Na hora do recreio vivia a contar anedotas aos coleguinhas. E as contava com tanta alegria, com tanto estardalhaço, que não apenas ajuntava gente nas suas micagens como também logo a sua fama se alastrou além dos muros da escola. Em curto intervalo de anos foi considerado um palhaço de rara galhardia.

Teve uma passagem por um circo de periferia. A tal casa de espetáculos tinha a lona rasgada na parte de baixo o que facilitava a entrada dos molecotes amantes de circo por baixo do furo da lona amarela. Encardida pelos anos. Mas que ainda dava conta de fazer chorar de rir a todos que ali presenciavam o famoso: “amável público, vai começar o espetáculo. Acomodem-se em suas cadeiras que o show vai ter início”. E logo a boca da lona se fechava. Mas sempre haviam os retardatários que chegavam de última hora. Provocando risos na boca abatonzada do palhaço de mesmo nome do menino rico. O tal Albertinho lourinho.

E de cidade em cidade, de estado a estado, sempre no mesmo país, vivia o circo se mudando. Anunciando o espetáculo um carro de som estridente. Dirigido pelo dono. Junto a sua mulher, que fazia às vezes de mulher gorila falsa.

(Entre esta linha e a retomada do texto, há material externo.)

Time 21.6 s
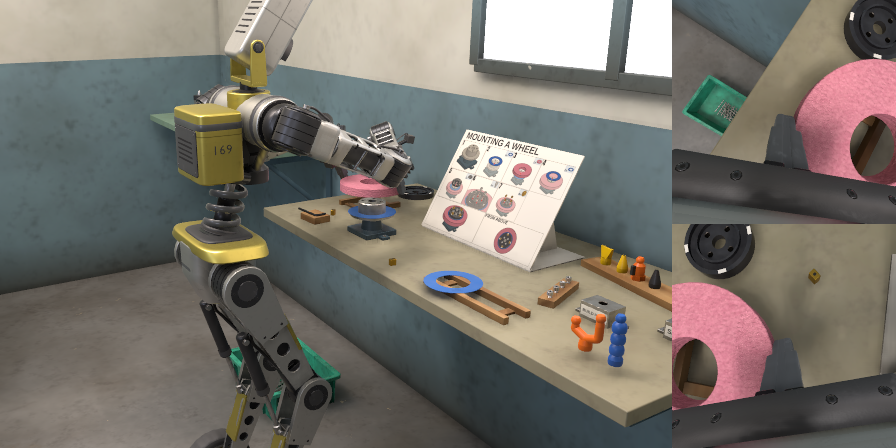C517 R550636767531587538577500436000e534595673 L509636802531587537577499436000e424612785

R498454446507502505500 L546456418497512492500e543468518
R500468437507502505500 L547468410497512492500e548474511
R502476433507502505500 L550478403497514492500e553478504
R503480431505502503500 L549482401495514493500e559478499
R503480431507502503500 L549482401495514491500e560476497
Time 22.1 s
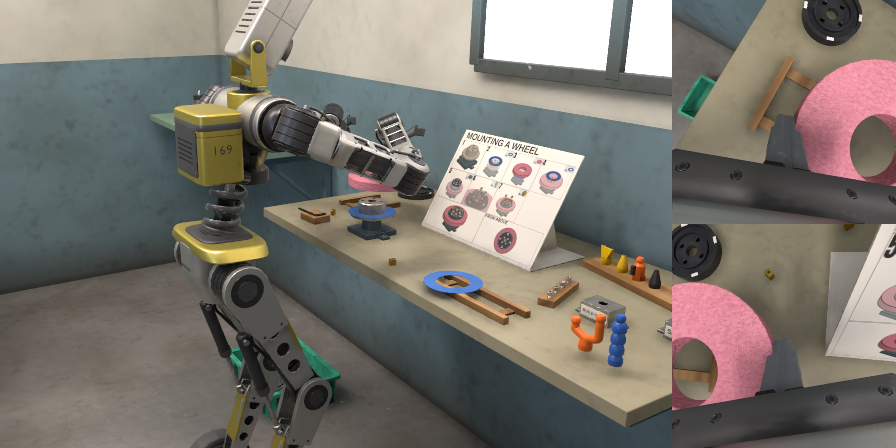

Como não mais se permitiam a exibição de animais em circos o pobre chipanzé magricela foi despedido por injusta causa. E foi deixado numa matinha pobremente arborizada. Dizem que ele veio a falecer de tristeza. De saudade de sua companheira, a macaca Chita.

Mesmo assim o não mais menino Albertinho continuo a encenar os capítulos de sua novela circense.

Ele passou a ser a atração maior daquela casa de lona furada. Onde o trapézio não funcionava. Onde o globo da morte passou de pista perigosa à gaiola onde se guardava o passado de muitas glórias da vida no circo que acabou indo à bancarrota.

Cinco anos depois, quem comprasse ingresso para ver a cena de muitos anos de fracassos ficava como consolo apenas a entrada estupefata do palhaço Albertinho.

E ele ainda fazia micagens. Como nos idos anos da escola, à hora do recreio, atraindo simpatizantes que adoravam suas piadas de ótimo gosto.

Um dia, já com o palhaço de riso fácil bem desiludido com a vida errática de circo, a ele perguntaram qual a sua missão no planeta terra.

Foi quando de sua boca pintada no formato de um enorme coração vermelho, esta explicação se deixou ouvir: “estou aqui para ensolarar vidas. Fazer sorrir mesmo o mais incompreendido e melancólico coração amargurado. Minha sorridente missão é esta mesma. Pintar sorrisos na boca de quem desaprendeu a sorrir. Por força das sombras de sonoras desilusões que a vida madrasta lhe deitou aos ombros outrora fortes. Mas hoje curvado ao peso dos mesmos anos cheios momentos mágicos. E outros nem tanto. Que predominaram tanto. Fazendo-nos perder o encanto pela vida”.